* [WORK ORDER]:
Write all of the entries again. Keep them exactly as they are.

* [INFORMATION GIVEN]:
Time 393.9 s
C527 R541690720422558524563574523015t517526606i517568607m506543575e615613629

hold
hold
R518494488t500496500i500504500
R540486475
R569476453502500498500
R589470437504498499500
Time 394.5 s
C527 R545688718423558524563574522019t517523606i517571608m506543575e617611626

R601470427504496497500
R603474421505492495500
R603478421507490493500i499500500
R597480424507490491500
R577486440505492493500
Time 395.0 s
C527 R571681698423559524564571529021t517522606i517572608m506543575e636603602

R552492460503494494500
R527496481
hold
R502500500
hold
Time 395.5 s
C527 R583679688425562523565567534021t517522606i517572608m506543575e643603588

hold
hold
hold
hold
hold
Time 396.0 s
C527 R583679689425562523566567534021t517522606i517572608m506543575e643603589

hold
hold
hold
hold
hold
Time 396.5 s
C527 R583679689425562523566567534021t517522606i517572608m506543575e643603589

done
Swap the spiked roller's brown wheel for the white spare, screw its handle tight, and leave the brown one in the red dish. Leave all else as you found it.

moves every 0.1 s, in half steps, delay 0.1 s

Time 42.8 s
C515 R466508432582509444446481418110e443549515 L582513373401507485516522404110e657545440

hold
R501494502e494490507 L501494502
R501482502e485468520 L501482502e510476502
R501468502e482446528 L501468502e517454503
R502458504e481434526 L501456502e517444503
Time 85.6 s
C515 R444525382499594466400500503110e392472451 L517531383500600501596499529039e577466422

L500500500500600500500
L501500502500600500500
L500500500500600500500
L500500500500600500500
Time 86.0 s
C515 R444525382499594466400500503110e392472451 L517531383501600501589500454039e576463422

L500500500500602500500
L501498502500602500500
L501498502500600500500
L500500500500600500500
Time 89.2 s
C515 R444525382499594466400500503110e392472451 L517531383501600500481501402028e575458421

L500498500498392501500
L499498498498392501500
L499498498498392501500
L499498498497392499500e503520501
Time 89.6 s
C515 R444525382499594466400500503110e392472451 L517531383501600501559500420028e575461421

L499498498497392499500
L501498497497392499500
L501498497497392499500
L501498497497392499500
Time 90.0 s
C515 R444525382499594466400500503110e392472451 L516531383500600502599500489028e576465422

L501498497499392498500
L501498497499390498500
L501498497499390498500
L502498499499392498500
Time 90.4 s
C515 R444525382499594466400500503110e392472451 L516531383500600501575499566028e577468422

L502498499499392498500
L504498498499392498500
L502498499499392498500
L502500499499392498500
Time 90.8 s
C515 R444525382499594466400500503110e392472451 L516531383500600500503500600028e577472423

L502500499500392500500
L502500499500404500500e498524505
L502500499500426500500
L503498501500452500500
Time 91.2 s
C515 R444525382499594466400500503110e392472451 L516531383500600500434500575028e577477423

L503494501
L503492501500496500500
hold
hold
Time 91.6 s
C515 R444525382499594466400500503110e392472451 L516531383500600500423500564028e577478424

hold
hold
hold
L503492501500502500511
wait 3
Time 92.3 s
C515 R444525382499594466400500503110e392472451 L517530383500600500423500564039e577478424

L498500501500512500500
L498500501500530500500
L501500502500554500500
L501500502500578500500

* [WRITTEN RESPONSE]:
Time 393.9 s
C527 R541690720422558524563574523015t517526606i517568607m506543575e615613629

hold
hold
R518494488t500496500i500504500
R540486475
R569476453502500498500
R589470437504498499500
Time 394.5 s
C527 R545688718423558524563574522019t517523606i517571608m506543575e617611626

R601470427504496497500
R603474421505492495500
R603478421507490493500i499500500
R597480424507490491500
R577486440505492493500
Time 395.0 s
C527 R571681698423559524564571529021t517522606i517572608m506543575e636603602

R552492460503494494500
R527496481
hold
R502500500
hold
Time 395.5 s
C527 R583679688425562523565567534021t517522606i517572608m506543575e643603588

hold
hold
hold
hold
hold
Time 396.0 s
C527 R583679689425562523566567534021t517522606i517572608m506543575e643603589

hold
hold
hold
hold
hold
Time 396.5 s
C527 R583679689425562523566567534021t517522606i517572608m506543575e643603589

done
Swap the spiked roller's brown wheel for the white spare, screw its handle tight, and leave the brown one in the red dish. Leave all else as you found it.

moves every 0.1 s, in half steps, delay 0.1 s

Time 42.8 s
C515 R466508432582509444446481418110e443549515 L582513373401507485516522404110e657545440

hold
R501494502e494490507 L501494502
R501482502e485468520 L501482502e510476502
R501468502e482446528 L501468502e517454503
R502458504e481434526 L501456502e517444503
Time 85.6 s
C515 R444525382499594466400500503110e392472451 L517531383500600501596499529039e577466422

L500500500500600500500
L501500502500600500500
L500500500500600500500
L500500500500600500500
Time 86.0 s
C515 R444525382499594466400500503110e392472451 L517531383501600501589500454039e576463422

L500500500500602500500
L501498502500602500500
L501498502500600500500
L500500500500600500500
Time 89.2 s
C515 R444525382499594466400500503110e392472451 L517531383501600500481501402028e575458421

L500498500498392501500
L499498498498392501500
L499498498498392501500
L499498498497392499500e503520501
Time 89.6 s
C515 R444525382499594466400500503110e392472451 L517531383501600501559500420028e575461421

L499498498497392499500
L501498497497392499500
L501498497497392499500
L501498497497392499500
Time 90.0 s
C515 R444525382499594466400500503110e392472451 L516531383500600502599500489028e576465422

L501498497499392498500
L501498497499390498500
L501498497499390498500
L502498499499392498500
Time 90.4 s
C515 R444525382499594466400500503110e392472451 L516531383500600501575499566028e577468422

L502498499499392498500
L504498498499392498500
L502498499499392498500
L502500499499392498500
Time 90.8 s
C515 R444525382499594466400500503110e392472451 L516531383500600500503500600028e577472423

L502500499500392500500
L502500499500404500500e498524505
L502500499500426500500
L503498501500452500500
Time 91.2 s
C515 R444525382499594466400500503110e392472451 L516531383500600500434500575028e577477423

L503494501
L503492501500496500500
hold
hold
Time 91.6 s
C515 R444525382499594466400500503110e392472451 L516531383500600500423500564028e577478424

hold
hold
hold
L503492501500502500511
wait 3
Time 92.3 s
C515 R444525382499594466400500503110e392472451 L517530383500600500423500564039e577478424

L498500501500512500500
L498500501500530500500
L501500502500554500500
L501500502500578500500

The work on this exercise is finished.